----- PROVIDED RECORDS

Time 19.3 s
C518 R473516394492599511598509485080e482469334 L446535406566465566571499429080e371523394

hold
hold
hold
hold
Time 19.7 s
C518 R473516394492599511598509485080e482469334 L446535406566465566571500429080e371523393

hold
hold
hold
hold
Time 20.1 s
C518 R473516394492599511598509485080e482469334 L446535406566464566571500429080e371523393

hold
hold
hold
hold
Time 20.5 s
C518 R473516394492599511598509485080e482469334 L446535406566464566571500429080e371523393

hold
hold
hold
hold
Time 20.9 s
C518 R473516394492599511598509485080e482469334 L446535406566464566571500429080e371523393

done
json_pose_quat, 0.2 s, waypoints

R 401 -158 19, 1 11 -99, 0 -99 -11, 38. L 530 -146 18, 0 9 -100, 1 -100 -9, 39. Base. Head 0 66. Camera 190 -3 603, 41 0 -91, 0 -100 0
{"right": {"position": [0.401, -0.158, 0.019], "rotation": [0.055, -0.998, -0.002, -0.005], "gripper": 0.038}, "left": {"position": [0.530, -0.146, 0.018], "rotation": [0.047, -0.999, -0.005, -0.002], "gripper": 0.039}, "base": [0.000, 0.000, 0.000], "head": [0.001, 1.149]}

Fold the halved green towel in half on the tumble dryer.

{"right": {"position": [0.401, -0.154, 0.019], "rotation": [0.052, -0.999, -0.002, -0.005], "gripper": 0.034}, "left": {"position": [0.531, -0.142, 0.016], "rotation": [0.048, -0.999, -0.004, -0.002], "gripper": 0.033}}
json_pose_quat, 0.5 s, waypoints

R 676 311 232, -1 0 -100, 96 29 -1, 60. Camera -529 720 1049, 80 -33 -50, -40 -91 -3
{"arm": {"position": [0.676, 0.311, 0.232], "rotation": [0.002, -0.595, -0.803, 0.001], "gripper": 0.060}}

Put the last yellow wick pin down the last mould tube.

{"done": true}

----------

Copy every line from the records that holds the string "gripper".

{"right": {"position": [0.401, -0.158, 0.019], "rotation": [0.055, -0.998, -0.002, -0.005], "gripper": 0.038}, "left": {"position": [0.530, -0.146, 0.018], "rotation": [0.047, -0.999, -0.005, -0.002], "gripper": 0.039}, "base": [0.000, 0.000, 0.000], "head": [0.001, 1.149]}
{"right": {"position": [0.401, -0.154, 0.019], "rotation": [0.052, -0.999, -0.002, -0.005], "gripper": 0.034}, "left": {"position": [0.531, -0.142, 0.016], "rotation": [0.048, -0.999, -0.004, -0.002], "gripper": 0.033}}
{"arm": {"position": [0.676, 0.311, 0.232], "rotation": [0.002, -0.595, -0.803, 0.001], "gripper": 0.060}}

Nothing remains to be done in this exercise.